Look for: high-risk or sanctioned funders, exchange withdrawals, or unlabeled chains that need another pivot.

6. Identify unknown counterparties

Typical tools:
search_entities
,
get_address_info
Ask your AI (example):
text
What entity is [address]? Does Range have labels for it?
Search for entities matching "Binance" on Ethereum.
Look for: exchange infrastructure, mixers, protocol contracts, previously flagged records—always corroborate when conclusions matter.

7. Cross-chain pivot

If bridges moved value (IBC, CCTP, Wormhole, etc.), continue the same workflow on the destination chain.
Ask your AI (example):
text
Were any funds from [address] bridged to another chain?
If so, what is the risk score of the receiving address on that chain?
Range supports multiple ecosystems—still confirm coverage and tool availability per network in current docs.

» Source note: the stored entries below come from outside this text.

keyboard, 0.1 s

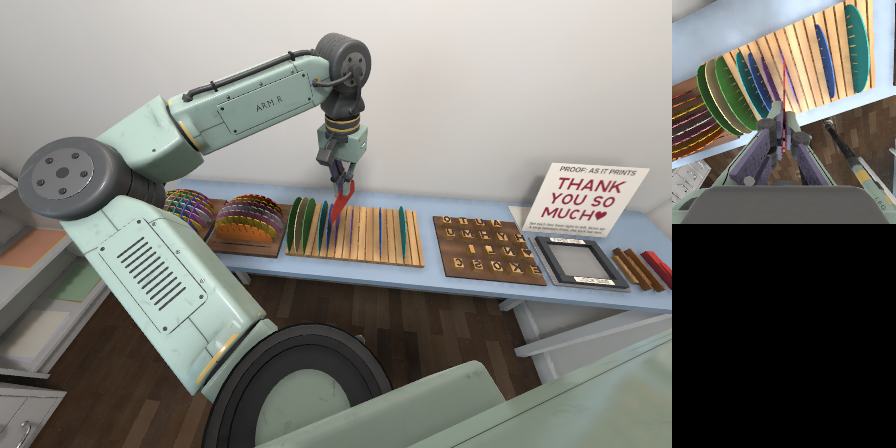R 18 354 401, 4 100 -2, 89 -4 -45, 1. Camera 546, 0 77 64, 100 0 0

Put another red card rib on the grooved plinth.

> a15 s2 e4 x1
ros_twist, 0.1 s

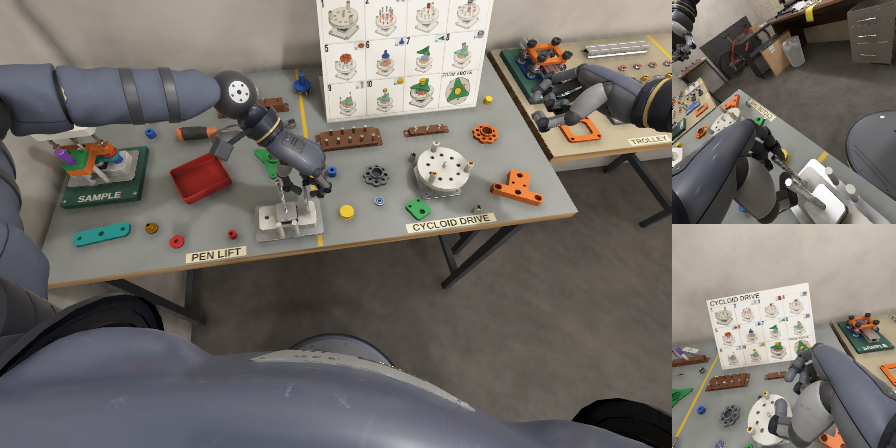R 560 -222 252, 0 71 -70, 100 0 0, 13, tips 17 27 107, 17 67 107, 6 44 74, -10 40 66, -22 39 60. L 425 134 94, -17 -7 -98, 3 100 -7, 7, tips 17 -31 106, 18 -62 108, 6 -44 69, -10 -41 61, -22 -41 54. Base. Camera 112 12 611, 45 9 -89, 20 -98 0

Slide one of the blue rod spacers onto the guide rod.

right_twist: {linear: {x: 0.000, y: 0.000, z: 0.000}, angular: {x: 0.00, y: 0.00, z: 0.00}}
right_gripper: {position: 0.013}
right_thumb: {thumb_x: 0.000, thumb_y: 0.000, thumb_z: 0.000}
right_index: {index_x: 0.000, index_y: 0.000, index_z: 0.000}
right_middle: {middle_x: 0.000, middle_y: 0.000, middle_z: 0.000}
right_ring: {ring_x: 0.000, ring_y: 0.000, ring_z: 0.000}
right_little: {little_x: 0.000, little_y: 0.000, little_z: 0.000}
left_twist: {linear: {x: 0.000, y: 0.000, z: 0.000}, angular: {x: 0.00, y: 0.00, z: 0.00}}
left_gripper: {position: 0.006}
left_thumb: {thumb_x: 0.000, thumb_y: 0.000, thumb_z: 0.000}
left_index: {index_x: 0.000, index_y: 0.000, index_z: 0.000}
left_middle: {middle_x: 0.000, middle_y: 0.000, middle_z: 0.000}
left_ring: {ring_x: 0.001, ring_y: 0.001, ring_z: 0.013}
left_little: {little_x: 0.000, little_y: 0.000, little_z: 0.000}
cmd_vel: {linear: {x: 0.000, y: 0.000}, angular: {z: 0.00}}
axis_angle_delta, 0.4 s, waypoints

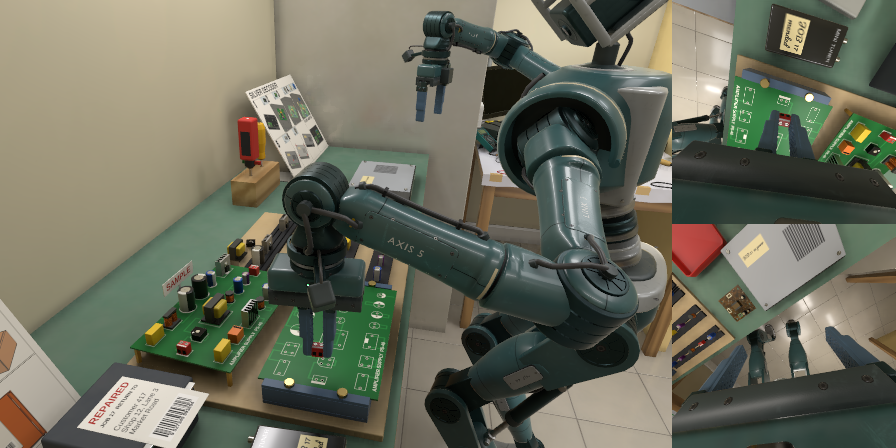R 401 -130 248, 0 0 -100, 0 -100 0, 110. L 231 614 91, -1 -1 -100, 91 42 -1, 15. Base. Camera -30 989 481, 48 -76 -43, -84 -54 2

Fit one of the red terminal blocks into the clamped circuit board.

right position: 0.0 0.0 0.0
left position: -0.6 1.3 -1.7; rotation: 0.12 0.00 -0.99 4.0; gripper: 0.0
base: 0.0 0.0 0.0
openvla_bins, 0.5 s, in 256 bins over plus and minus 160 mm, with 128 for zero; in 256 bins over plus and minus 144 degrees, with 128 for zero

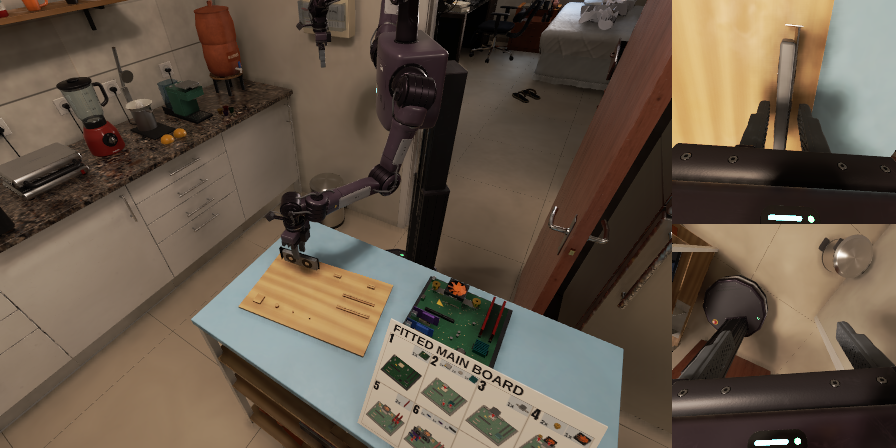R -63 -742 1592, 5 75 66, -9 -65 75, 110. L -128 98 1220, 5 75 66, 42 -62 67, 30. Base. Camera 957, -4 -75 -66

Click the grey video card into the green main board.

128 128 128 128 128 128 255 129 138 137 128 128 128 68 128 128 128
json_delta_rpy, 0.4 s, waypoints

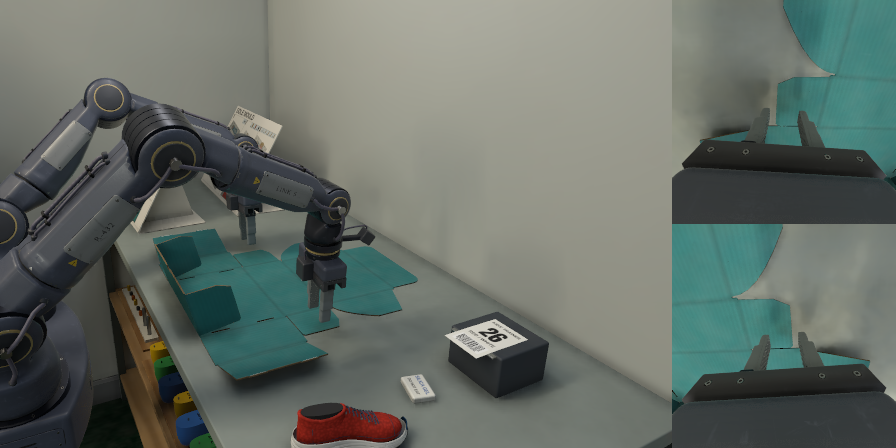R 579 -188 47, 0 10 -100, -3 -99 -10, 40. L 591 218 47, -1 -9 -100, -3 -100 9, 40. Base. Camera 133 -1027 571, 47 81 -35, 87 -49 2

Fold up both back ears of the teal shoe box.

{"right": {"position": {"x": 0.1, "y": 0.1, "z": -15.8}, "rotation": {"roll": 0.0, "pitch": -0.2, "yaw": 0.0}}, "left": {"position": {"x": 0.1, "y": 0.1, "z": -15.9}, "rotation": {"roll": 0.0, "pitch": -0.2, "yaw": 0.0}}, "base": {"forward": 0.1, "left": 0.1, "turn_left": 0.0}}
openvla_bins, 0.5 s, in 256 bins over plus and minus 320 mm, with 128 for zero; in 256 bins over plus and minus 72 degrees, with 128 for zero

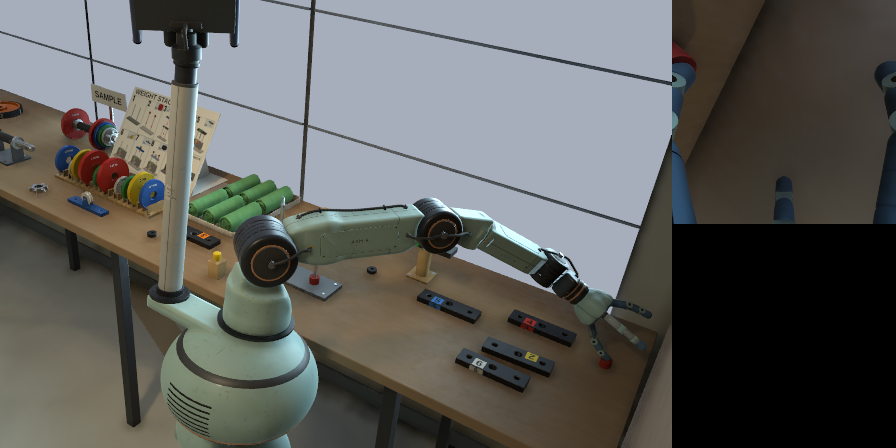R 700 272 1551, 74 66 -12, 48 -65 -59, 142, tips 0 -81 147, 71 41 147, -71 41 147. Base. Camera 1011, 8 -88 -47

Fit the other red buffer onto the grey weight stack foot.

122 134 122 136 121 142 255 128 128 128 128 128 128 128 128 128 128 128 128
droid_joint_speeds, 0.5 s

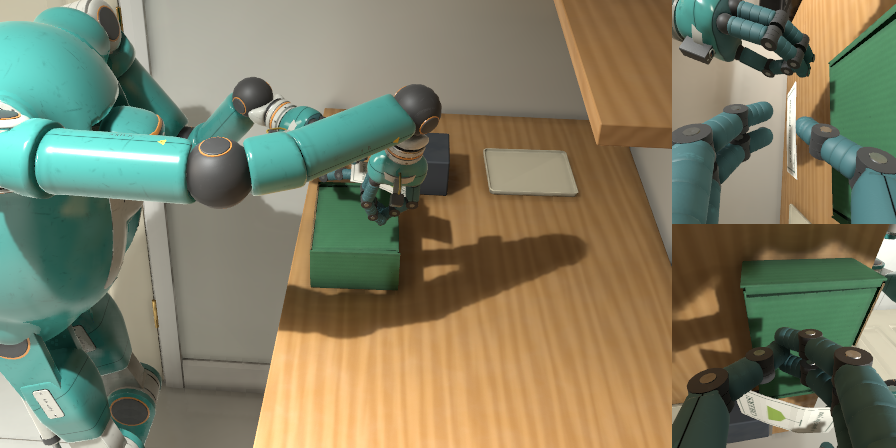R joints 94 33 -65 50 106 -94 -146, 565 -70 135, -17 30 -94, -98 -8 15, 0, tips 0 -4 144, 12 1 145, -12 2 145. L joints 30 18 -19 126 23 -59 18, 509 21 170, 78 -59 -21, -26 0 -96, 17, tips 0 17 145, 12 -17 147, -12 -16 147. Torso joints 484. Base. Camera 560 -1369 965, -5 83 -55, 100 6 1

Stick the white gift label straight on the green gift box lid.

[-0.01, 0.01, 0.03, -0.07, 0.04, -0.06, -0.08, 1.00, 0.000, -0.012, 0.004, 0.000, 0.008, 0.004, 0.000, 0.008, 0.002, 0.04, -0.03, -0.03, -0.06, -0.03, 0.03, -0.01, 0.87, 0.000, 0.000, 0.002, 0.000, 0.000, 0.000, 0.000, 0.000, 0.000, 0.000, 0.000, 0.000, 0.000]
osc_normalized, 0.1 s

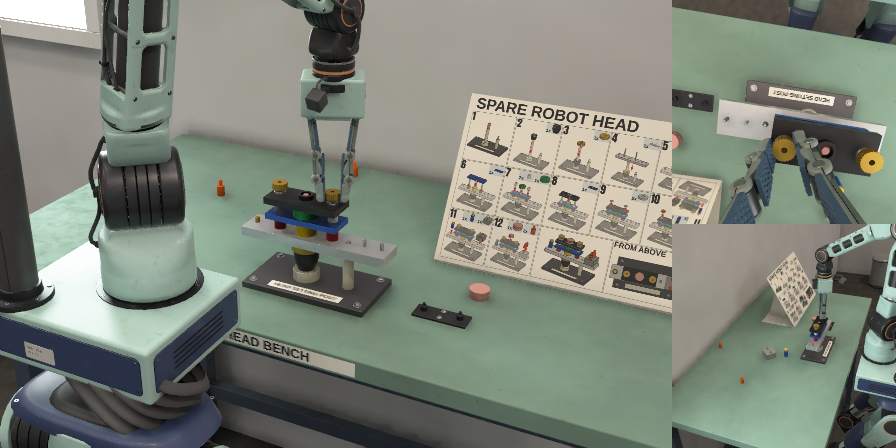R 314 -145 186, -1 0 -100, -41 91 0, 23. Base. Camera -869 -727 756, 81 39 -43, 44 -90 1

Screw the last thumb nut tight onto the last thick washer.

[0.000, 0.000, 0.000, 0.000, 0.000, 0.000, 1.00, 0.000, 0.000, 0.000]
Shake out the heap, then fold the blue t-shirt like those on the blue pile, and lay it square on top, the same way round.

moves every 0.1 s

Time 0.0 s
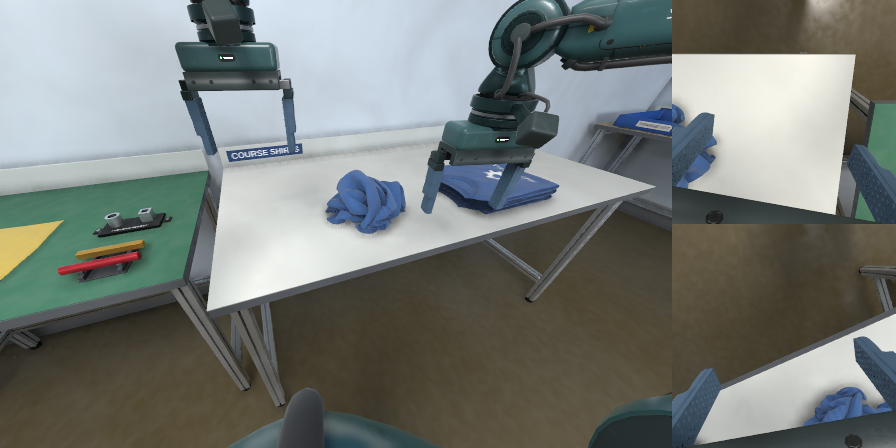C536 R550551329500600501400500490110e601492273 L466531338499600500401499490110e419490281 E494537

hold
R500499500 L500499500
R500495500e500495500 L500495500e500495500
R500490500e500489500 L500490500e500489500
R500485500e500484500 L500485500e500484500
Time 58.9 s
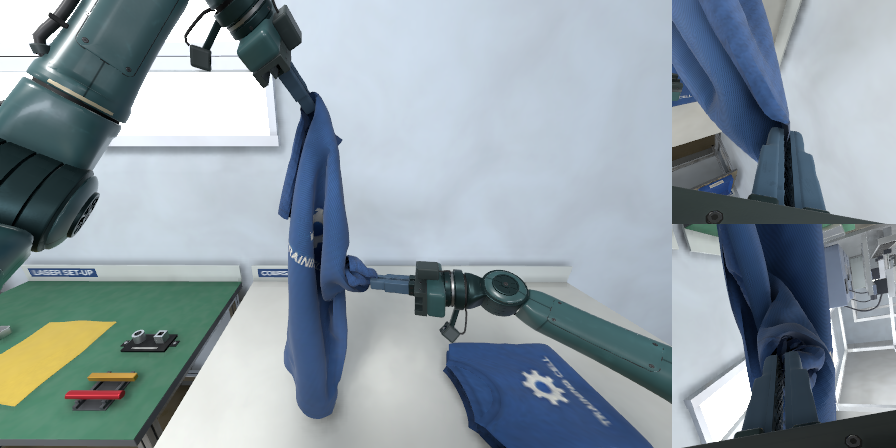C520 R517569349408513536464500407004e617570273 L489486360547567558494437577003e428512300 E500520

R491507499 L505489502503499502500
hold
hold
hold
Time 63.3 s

One-shot investigation prompt

Paste and adapt (replace bracketed fields):
text
Using Range tools, run a complete investigation on this address:
[address] on [network]

1. Get its risk score and explain the risk level
2. Check if it's on any OFAC sanctions list or token blacklist
3. Show its top 10 counterparties and label any known entities
4. List the 10 largest transfers in the last 6 months
5. Find the original funding source for this address
6. If any transfers crossed chains via a bridge, check the receiving address risk too

Summarize your findings with a risk verdict: LOW / MEDIUM / HIGH / CRITICAL
Include the key evidence that supports your verdict.

Example (illustrative)

Address:
5Q544fKrFoe6tsEbD7S8EmxGTJYAKtTVhAW5Q5pge4j1
(Solana) — documented in Range materials as Raydium protocol–related infrastructure.
  • Very low risk score in example narratives; heavy DeFi counterparty set; no sanctions/blacklist in that example.
  • Use as a shape for how labeled protocol contracts present—not a universal pattern for user wallets.

Tips

  • Start broad, then narrow — risk + connections first, then
    get_transfers_between
    / transaction detail tools for specific relationships.
  • Time filters — constrain windows around the suspected incident to cut noise.
  • Re-pivot the graph — frequent unlabeled counterparties become new roots for
    get_address_risk
    .

Guardrails

  • Labels and scores are not legal determinations; OFAC and regulatory obligations need program and legal review.
  • Do not use this playbook to harass, dox, or accuse individuals based on heuristics alone.
  • Do not paste customer PII, case IDs, or non-public investigation data into unsecured chats.
  • Do not assist with sanctions evasion or laundering.

Related skills

  • solana-onchain-intelligence-resources — Range docs index and MCP pointer; Helius/Tavily cross-links.
  • crypto-investigation-compliance — ethical workflow and crime taxonomy.
  • cross-chain-clustering-techniques-agent — bridge-centric clustering heuristics.
  • on-chain-investigator-agent — broader forensic persona beyond Range MCP.
Goal: a blockint-native checklist that mirrors Range’s investigation playbook while staying aligned with compliance and evidence discipline.